Columns

ECLECTIC RANT: GOP Solution for Deficits— Cut Social Safety Nets

Ralph E. Stone
Friday October 26, 2018 - 11:46:00 AM

Republicans claim that their $1.5 trillion tax overhaul last year had nothing to do with this, but experts estimate that the tax overhaul will result in about $1.45 trillion in net deficits over a decade. 

Now Trump wants to pass before the midterms another tax cut promising a 10% cut in taxes for the middle class without providing details even though the earlier tax overhaul did not achieve any of the things that Republicans promised it would. That is, it didn’t reduce deficits; it didn’t target the middle class; and it didn’t win goodwill with voters. Notice that on the campaign trail, Trump is not touting the GOP tax overhaul. 

Traditionally, deficits have been anathema to Republicans. Remember when then House Speaker Paul Ryan warned of the dangers of deficits, “The facts are very, very clear: The United States is heading toward a debt crisis. We face a crushing burden of debt which will take down our economy — which will lower our living standards.”  

And remember when congressional Republicans denounced President Barack Obama for the size of the national debt, which more than doubled during his tenure. During his presidential campaign, Donald Trump said he would pay off the national debt in eight years. 

Yet, the GOP tax “overall” made no attempt to eliminate the deficit, much less the debt.
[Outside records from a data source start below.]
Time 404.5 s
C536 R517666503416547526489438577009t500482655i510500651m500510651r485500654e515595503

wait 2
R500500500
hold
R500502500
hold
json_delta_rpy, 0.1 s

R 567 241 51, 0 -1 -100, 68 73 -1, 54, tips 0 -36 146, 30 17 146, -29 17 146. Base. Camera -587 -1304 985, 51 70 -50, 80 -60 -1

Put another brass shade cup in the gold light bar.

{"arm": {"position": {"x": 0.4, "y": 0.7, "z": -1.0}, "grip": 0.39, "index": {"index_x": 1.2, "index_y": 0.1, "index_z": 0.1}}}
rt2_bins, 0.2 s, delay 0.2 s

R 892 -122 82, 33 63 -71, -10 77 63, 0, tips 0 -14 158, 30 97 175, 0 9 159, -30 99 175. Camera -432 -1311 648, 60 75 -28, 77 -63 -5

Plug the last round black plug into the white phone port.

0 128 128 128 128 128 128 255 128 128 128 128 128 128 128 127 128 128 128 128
It provided for tax cuts, which means $1.5 trillion less revenue for the next decade. The Tax Policy Center concluded that federal government “revenue would fall by between $2.4 trillion and $2.5 trillion over the first 10 years and by about $3.4 trillion over the second decade.” And further concluded, "Those with the very highest incomes would receive the biggest tax cuts." 

Now to close the deficit caused by the tax overhaul, the Republicans are talking about cuts to safety nets to those forgotten by Trump and his enablers in Congress. House Republicans offered a 2019 budget proposal that would cut mandatory spending by $5.4 trillion over a decade, including $537 billion in cuts to Medicare and $1.5 trillion in cuts to Medicaid and other health programs. The budget also proposes $2.6 trillion in reductions to other mandatory spending programs, including welfare and other anti-poverty programs. 

The U.S. has the weakest safety net among the Western industrialized nations, devoting far fewer resources as a percentage of gross domestic product to welfare programs than do other wealthy countries. Cutting social safety nets will only widen the gap. 

Hopefully, those forgotten by Trump and the Republicans will remember on November 6, and vote for their economic self interests, rather than their prejudices.